When calculating the determinant of a matrix, one commonly used method is the cofactors expansion or Laplace expansion. This involves breaking down the determinant of a larger matrix into terms involving determinants of smaller matrices, making them easier to compute. In more informal terms, each cofactor is essentially the determinant of a smaller matrix that results from eliminating a row and a column from the original matrix.
To compute a determinant, choose a row or column (usually the one with the most zeros for simplicity), and multiply each element by its corresponding cofactor. Then, sum these results to find the determinant.

• Cofactors are obtained by crossing out the row and column of each element.
• Multiply each element by \( (-1)^{i+j} \), where \( i \) and \( j \) are the row and column indices.
• Repeat for all rows or columns to complete the expansion.

Using these steps helps in understanding how each part of the matrix contributes to its overall determinant.

Once the basic structure of a determinant is established, simplification is a crucial next step. This involves algebraically reducing the expression to a simpler form. By examining common terms and applying basic algebraic manipulations, the complexity of calculating a determinant can be significantly reduced.
Start by distributing any scalars and combining like terms, which often appear when working with symmetric matrices.

• Look for common factors across rows or columns to factor them out.
• Utilize symmetric or repeated patterns in the matrix to ease computation.

In our exercise, factors such as \( (s-a)^{2} \) appear multiple times. Therefore, focusing on these factors first when simplifying can help condense the expression more rapidly.

Working with determinants, we frequently engage with complex algebraic expressions. These expressions can often be simplified using known algebraic identities and properties. In our exercise, the relationship \( 2s = a + b + c \) provided an essential substitution that allowed further simplification.
Algebra is all about recognizing patterns and applying known formulas to simplify expressions without losing their original meaning.

• Identify convenient substitutions that make certain terms simpler, as seen with \( s-a = b+c \).
• Be on the lookout for possibilities to use identities like \( (x+y)^{2} \) to simplify expansions.

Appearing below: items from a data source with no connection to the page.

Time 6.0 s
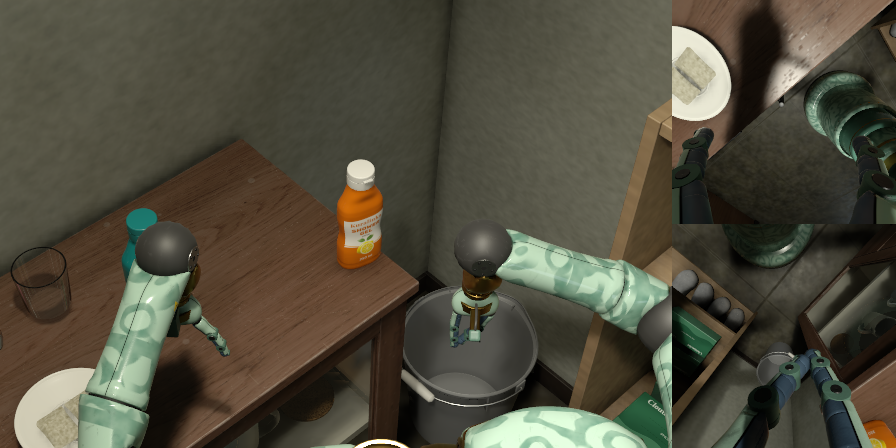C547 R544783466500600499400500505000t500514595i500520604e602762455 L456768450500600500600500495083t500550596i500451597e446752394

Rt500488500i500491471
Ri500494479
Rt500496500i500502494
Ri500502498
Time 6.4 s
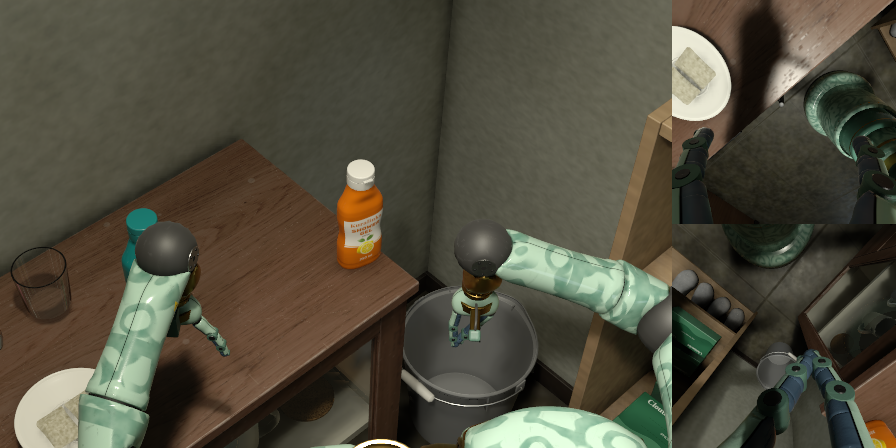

Effective handling of algebraic expressions not only aids in finding the determinant but also ensures calculations remain manageable and less error-prone.

Understanding the fundamental properties of determinants is key to performing efficient and accurate calculations. These properties often lead to simplifications that would be otherwise hard to identify.
Several key properties of determinants include:

• The determinant of a matrix is zero if it has two identical rows or columns.
• Multiplying a row or column by a scalar multiplies the determinant by that same scalar.
• The determinant of a matrix product \( AB \) equals the product of their determinants, \( |A|\|B| \).

Additionally, understanding how permutations and row operations affect determinants can shorten the path to solutions and enhance accuracy. For instance, transposing a matrix does not change its determinant, which can be a handy property when tackling particularly complex matrices.